Businesses are faced with the challenges brought by the global supply chain of establishing a real-time inventory in an intelligent supply chain and implementing a strategy of all channels, as well as an online-to-offline store (O2O) business model [98]. As triple-technology applications are more rapidly integrated into various cross-domain scenarios, smart retail should be the development trend of the future retail industry. Its digital transformation process in supply chain management and other aspects integrates commodity management, logistics management, payment mechanism, aftersales service, and inventory management, and it seamlessly integrates and optimizes sales channels. However, this study may have specific limitations in utilizing cloud operating systems to achieve sustainable development in the logistics industry. It does not further understand consumers’ purchasing intentions for bright retailing to achieve a sustainable online-to-offline (O2O) strategy [98]. This research did not focus on an in-depth analysis of the readjustment of a cloud logistics platform’s systemic plan strategy and service mechanism to control the delivery time and variable demand of the O2O retail process.

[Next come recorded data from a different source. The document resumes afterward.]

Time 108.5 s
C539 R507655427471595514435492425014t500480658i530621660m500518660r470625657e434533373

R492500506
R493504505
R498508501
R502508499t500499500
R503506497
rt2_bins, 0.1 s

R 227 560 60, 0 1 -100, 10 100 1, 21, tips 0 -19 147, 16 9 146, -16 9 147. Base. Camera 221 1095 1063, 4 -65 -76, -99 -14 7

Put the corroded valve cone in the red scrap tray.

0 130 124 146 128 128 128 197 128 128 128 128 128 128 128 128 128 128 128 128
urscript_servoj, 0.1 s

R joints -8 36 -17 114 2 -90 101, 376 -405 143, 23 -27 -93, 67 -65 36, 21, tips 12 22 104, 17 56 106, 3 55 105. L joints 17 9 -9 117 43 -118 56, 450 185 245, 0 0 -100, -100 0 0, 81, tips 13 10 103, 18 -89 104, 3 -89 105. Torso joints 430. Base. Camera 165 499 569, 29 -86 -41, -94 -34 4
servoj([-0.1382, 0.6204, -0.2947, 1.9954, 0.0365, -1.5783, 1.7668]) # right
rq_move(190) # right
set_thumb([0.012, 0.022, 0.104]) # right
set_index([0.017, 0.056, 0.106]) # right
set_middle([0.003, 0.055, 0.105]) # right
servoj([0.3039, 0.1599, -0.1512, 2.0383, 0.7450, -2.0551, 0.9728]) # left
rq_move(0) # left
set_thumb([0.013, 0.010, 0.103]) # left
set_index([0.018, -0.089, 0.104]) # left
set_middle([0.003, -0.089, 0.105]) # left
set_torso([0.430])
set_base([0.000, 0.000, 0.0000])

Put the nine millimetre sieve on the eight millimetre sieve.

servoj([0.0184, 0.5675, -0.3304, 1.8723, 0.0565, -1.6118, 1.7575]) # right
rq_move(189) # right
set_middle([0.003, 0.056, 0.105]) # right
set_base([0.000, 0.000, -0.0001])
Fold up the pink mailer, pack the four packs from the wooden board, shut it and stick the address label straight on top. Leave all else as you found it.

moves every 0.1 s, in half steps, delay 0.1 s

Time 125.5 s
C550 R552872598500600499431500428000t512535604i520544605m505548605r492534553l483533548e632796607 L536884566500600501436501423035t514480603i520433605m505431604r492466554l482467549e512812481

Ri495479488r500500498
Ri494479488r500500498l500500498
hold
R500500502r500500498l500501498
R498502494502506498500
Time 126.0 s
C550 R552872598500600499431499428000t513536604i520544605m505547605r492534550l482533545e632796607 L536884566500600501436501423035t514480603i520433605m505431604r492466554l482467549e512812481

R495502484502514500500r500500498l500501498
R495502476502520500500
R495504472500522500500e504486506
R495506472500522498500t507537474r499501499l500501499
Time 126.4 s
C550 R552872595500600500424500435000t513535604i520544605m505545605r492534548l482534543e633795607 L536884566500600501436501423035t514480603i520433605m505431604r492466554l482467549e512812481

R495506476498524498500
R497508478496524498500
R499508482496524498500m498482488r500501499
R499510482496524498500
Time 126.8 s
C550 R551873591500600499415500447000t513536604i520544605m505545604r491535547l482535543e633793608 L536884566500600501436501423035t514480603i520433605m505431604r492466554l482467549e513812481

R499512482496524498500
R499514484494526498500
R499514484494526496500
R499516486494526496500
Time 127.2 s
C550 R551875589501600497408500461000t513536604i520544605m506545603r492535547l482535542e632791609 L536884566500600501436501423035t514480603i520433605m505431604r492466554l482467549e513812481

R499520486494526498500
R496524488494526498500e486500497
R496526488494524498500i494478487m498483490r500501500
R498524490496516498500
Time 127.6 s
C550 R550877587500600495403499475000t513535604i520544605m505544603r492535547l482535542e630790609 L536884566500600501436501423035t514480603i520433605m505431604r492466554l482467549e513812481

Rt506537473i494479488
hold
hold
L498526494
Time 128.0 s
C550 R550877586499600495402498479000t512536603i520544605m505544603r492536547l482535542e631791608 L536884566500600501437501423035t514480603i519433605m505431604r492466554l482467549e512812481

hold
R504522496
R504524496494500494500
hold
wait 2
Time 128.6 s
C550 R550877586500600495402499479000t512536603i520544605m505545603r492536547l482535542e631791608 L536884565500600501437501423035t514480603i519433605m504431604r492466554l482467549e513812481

In addition, this study only considered the backend customers’ perception of the cloud logistics platform as the research object. It is recommended that follow-up researchers take frontend and industry from commodity procurement, logistics management, information processing, and management technology as part of their research and discussion, as well as our sample survey found in the past few years of supply chain management research and how to integrate it. There are still some gaps in the social dimension. Therefore, with the introduction of cloud information and communication technology, during the evolution of the social-embedded relationship and structure between manufacturers [97,99], their inter-organizational business behavior changes at different stages and affects the relationship between customers and organizations [100]. It is indeed an essential element of business model sustainability. Therefore, follow-up researchers can incorporate these as research directions into more research variables, expand the research object industries from a macro-perspective, and compare whether the decision-making factors considered by different industries are different when choosing a cloud platform under a given strategy and whether the importance differs. This research can be used as an optimization model for logistics operators to create more complete, differentiated, and sustainable business model research [101,102].